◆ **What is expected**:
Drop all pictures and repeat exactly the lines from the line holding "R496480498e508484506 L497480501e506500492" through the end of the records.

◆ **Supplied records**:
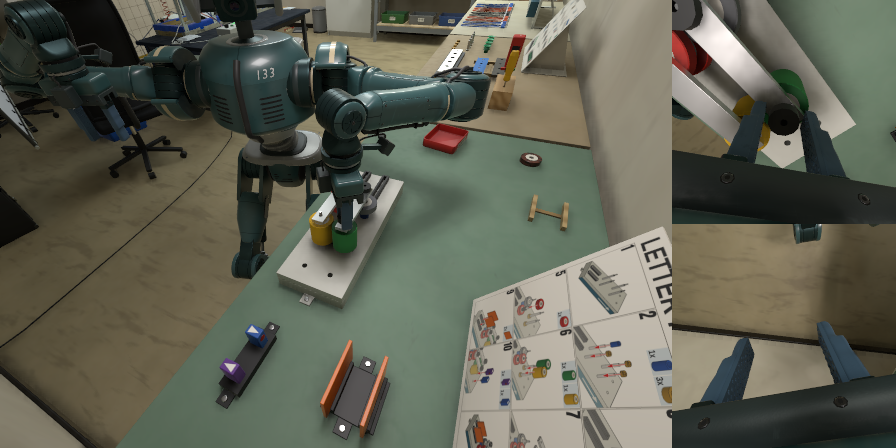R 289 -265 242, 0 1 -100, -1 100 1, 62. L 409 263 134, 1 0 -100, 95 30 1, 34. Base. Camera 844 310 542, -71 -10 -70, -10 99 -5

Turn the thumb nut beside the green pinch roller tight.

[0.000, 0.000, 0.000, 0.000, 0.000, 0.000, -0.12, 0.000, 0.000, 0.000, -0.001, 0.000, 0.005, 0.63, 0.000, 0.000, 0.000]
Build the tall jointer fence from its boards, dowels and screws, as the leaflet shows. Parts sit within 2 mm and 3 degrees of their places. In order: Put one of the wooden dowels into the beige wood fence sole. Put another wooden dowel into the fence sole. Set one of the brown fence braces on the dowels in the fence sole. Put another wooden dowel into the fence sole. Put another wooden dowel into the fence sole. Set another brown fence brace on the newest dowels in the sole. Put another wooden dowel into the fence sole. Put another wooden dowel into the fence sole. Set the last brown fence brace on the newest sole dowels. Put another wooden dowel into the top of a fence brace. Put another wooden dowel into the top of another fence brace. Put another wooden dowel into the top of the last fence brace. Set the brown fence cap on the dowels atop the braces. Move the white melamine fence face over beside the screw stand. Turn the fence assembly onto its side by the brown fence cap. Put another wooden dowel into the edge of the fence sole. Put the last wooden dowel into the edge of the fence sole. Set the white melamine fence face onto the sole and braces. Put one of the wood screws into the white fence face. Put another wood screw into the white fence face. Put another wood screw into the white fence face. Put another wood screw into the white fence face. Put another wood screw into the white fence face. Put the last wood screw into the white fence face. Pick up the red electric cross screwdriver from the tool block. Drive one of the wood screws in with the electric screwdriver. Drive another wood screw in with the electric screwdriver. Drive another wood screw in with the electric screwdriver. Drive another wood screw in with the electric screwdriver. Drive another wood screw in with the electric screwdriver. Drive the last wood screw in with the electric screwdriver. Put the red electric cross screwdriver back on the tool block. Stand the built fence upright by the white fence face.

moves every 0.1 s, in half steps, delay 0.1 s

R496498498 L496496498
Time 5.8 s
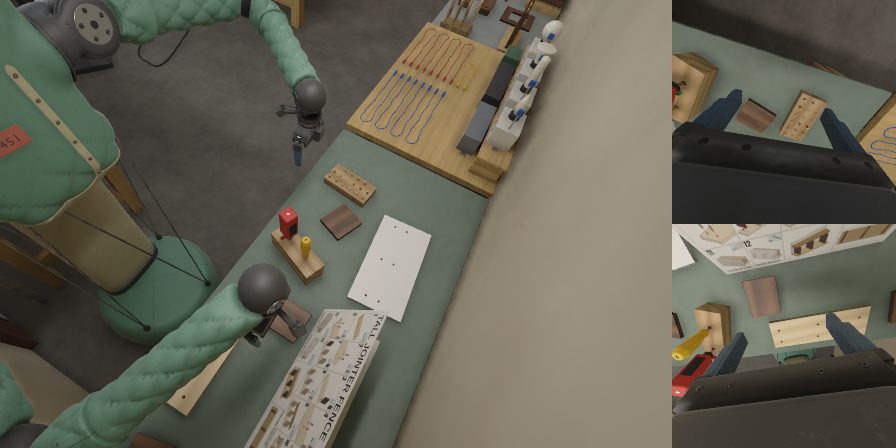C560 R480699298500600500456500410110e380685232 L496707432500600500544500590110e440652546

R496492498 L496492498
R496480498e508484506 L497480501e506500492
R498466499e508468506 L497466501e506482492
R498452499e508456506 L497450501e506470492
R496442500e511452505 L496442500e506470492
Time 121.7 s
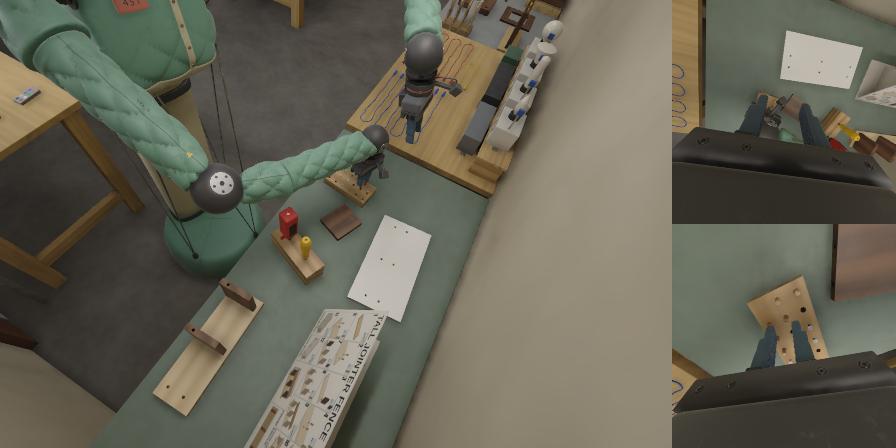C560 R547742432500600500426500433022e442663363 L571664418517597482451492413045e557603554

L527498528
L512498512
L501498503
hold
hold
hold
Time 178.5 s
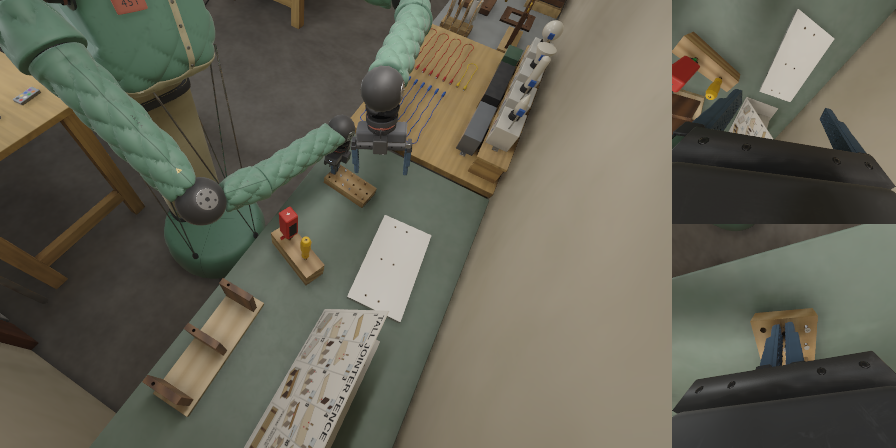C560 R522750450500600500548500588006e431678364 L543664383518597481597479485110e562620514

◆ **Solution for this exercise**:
R496480498e508484506 L497480501e506500492
R498466499e508468506 L497466501e506482492
R498452499e508456506 L497450501e506470492
R496442500e511452505 L496442500e506470492
Time 121.7 s
C560 R547742432500600500426500433022e442663363 L571664418517597482451492413045e557603554

L527498528
L512498512
L501498503
hold
hold
hold
Time 178.5 s
C560 R522750450500600500548500588006e431678364 L543664383518597481597479485110e562620514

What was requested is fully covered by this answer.